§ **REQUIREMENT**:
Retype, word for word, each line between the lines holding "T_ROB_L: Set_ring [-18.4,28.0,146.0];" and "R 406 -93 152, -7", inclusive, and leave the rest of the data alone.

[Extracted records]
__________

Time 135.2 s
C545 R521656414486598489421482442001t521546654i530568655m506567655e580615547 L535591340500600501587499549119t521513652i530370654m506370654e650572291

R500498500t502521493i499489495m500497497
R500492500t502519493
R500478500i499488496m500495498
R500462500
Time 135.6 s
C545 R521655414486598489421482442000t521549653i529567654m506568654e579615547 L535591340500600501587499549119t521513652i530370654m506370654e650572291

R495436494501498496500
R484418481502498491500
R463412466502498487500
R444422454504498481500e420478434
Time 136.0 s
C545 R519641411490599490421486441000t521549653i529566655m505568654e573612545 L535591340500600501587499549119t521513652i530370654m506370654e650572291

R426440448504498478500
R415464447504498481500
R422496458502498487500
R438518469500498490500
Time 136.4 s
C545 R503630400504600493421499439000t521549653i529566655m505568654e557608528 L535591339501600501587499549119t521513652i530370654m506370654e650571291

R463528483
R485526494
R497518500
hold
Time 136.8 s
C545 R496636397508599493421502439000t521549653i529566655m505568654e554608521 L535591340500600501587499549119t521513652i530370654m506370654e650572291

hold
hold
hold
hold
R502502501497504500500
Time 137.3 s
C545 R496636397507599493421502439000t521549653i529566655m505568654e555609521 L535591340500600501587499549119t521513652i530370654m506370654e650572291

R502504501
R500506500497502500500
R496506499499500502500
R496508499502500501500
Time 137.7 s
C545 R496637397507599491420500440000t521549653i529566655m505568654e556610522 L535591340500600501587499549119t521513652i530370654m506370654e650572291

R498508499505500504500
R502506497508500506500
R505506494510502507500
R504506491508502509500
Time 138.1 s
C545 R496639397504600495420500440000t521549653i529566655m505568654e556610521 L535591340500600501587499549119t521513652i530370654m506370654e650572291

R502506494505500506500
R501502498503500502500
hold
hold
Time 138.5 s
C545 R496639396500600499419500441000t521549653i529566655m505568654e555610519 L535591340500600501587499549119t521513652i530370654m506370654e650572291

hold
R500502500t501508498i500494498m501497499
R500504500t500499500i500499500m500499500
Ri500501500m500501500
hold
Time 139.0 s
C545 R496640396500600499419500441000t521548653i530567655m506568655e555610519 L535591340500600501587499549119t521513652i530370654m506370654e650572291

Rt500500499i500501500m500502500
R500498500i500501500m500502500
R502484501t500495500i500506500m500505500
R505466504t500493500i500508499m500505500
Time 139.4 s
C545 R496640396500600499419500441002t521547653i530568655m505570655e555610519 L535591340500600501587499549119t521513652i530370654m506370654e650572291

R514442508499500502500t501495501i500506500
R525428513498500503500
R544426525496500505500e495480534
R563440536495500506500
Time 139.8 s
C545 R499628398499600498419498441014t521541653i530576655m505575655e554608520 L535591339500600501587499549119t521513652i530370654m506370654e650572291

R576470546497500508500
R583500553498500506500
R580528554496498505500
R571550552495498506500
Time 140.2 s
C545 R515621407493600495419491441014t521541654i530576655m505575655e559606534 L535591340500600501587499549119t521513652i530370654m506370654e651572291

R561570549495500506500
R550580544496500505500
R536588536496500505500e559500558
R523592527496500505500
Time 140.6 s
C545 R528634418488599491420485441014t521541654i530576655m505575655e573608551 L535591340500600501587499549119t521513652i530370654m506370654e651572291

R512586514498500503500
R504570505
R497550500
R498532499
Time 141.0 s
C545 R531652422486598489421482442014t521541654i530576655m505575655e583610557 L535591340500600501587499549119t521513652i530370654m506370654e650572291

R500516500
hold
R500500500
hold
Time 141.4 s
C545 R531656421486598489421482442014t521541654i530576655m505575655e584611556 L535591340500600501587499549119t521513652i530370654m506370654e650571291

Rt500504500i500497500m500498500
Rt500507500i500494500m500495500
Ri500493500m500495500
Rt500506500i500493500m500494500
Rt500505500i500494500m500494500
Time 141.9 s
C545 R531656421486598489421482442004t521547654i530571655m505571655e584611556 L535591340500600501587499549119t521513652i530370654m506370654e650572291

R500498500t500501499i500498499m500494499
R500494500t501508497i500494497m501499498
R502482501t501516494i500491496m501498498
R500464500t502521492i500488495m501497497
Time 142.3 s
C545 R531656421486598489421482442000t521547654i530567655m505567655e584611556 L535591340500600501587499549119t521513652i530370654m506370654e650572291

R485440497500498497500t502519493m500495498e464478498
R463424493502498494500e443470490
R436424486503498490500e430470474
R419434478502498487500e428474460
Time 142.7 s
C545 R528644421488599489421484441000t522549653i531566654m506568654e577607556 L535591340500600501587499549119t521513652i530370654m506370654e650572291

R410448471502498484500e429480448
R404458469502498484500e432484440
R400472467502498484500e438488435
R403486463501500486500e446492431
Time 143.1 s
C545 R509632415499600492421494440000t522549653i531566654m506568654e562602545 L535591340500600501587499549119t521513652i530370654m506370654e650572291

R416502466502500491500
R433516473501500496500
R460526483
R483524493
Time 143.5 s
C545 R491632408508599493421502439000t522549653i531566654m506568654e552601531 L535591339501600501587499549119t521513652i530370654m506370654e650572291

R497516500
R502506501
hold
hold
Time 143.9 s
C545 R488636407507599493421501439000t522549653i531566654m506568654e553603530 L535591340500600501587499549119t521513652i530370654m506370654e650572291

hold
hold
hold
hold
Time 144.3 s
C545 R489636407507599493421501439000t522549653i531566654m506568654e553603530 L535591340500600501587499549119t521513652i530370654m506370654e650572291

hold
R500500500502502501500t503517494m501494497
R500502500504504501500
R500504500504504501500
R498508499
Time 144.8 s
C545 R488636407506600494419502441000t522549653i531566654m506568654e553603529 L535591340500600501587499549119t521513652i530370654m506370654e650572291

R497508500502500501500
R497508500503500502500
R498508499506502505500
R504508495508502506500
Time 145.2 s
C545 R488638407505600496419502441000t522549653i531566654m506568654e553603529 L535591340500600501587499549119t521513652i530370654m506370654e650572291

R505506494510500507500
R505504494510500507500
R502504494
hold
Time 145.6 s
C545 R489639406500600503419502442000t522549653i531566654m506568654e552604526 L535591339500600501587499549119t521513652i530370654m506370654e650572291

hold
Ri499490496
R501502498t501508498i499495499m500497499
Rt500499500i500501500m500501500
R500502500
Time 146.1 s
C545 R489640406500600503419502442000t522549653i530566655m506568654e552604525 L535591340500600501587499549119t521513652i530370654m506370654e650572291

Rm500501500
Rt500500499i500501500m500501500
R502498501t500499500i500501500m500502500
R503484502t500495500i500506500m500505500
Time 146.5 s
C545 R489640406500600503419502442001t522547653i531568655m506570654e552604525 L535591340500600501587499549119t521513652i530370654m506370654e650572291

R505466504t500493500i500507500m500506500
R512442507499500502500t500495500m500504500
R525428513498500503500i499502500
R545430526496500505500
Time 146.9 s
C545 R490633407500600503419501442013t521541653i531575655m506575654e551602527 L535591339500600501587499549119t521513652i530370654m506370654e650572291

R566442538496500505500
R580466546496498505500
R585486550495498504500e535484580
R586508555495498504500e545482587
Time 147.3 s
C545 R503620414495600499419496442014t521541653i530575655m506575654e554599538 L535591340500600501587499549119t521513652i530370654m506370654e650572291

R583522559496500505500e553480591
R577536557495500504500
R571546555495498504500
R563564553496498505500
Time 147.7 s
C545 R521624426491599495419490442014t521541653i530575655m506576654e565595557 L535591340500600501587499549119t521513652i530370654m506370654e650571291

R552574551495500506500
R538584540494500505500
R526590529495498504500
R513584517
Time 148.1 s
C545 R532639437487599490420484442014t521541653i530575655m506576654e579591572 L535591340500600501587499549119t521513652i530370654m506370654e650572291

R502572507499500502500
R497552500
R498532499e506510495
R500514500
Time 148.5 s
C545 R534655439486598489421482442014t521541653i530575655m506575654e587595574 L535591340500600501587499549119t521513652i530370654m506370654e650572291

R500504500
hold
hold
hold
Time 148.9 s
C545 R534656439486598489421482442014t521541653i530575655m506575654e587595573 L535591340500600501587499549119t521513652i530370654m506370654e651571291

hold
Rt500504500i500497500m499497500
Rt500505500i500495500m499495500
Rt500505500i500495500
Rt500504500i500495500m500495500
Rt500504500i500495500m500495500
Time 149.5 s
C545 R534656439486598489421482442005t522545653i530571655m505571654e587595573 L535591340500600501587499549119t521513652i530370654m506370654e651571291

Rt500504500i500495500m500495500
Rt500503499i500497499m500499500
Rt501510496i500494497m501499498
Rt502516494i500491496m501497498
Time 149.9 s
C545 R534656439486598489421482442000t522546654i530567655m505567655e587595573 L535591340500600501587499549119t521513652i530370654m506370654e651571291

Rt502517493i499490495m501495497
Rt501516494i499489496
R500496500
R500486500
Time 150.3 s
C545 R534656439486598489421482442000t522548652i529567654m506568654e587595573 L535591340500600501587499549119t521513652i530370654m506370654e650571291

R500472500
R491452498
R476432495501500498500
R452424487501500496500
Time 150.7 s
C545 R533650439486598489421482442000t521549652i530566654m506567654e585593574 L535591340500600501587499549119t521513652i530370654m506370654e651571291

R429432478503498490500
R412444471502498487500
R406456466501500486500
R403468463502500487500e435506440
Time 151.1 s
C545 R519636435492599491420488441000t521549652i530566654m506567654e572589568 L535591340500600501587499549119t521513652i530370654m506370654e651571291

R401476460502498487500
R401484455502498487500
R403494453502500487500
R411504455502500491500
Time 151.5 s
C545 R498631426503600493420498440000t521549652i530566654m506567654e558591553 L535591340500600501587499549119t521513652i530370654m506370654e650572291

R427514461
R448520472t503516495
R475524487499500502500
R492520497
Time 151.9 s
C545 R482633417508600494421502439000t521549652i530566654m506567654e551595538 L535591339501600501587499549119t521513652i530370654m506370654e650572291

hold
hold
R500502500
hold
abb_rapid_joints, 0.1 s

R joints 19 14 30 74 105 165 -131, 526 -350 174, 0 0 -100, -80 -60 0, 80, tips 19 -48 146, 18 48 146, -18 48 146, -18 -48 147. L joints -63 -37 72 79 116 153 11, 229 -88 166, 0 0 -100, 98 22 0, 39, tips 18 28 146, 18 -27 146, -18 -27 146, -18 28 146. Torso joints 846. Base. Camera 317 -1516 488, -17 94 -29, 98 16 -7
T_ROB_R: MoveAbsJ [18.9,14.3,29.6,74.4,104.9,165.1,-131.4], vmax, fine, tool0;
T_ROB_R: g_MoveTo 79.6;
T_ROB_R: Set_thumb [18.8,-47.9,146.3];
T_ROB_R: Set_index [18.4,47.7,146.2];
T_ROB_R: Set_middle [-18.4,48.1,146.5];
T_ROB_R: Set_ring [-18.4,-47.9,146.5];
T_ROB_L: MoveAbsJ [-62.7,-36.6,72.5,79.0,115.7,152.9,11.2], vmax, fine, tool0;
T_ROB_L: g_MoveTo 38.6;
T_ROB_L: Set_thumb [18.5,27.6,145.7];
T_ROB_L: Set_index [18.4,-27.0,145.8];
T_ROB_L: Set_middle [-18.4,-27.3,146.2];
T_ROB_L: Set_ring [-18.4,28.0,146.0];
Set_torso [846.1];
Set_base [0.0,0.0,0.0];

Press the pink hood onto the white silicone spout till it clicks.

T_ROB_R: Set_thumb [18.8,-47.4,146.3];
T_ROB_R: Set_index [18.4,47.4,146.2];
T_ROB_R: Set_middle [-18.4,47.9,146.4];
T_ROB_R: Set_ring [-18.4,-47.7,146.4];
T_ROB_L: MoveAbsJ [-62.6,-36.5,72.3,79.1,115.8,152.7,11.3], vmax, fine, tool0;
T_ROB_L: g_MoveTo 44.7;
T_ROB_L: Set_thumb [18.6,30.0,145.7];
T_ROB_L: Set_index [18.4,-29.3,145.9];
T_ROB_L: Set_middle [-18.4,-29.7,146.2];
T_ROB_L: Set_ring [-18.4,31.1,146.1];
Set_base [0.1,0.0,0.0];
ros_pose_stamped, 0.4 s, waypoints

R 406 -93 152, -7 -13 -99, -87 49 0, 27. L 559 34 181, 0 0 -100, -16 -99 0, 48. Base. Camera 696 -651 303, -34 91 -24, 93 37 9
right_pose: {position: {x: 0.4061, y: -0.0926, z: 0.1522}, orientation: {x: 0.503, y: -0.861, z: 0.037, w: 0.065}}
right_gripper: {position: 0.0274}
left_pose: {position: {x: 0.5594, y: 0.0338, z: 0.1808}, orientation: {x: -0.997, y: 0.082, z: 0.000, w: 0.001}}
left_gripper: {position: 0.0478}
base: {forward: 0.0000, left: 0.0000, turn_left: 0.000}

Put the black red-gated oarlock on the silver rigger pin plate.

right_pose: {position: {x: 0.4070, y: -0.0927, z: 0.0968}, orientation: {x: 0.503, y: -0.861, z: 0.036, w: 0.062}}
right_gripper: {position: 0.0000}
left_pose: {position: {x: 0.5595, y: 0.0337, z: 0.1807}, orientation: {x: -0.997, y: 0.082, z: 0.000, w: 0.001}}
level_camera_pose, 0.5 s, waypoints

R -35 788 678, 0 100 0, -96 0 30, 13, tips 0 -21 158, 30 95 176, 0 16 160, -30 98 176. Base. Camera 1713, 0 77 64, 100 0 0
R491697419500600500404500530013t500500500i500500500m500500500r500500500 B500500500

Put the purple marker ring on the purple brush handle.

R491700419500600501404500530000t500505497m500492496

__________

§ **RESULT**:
T_ROB_L: Set_ring [-18.4,28.0,146.0];
Set_torso [846.1];
Set_base [0.0,0.0,0.0];

Press the pink hood onto the white silicone spout till it clicks.

T_ROB_R: Set_thumb [18.8,-47.4,146.3];
T_ROB_R: Set_index [18.4,47.4,146.2];
T_ROB_R: Set_middle [-18.4,47.9,146.4];
T_ROB_R: Set_ring [-18.4,-47.7,146.4];
T_ROB_L: MoveAbsJ [-62.6,-36.5,72.3,79.1,115.8,152.7,11.3], vmax, fine, tool0;
T_ROB_L: g_MoveTo 44.7;
T_ROB_L: Set_thumb [18.6,30.0,145.7];
T_ROB_L: Set_index [18.4,-29.3,145.9];
T_ROB_L: Set_middle [-18.4,-29.7,146.2];
T_ROB_L: Set_ring [-18.4,31.1,146.1];
Set_base [0.1,0.0,0.0];
ros_pose_stamped, 0.4 s, waypoints

R 406 -93 152, -7 -13 -99, -87 49 0, 27. L 559 34 181, 0 0 -100, -16 -99 0, 48. Base. Camera 696 -651 303, -34 91 -24, 93 37 9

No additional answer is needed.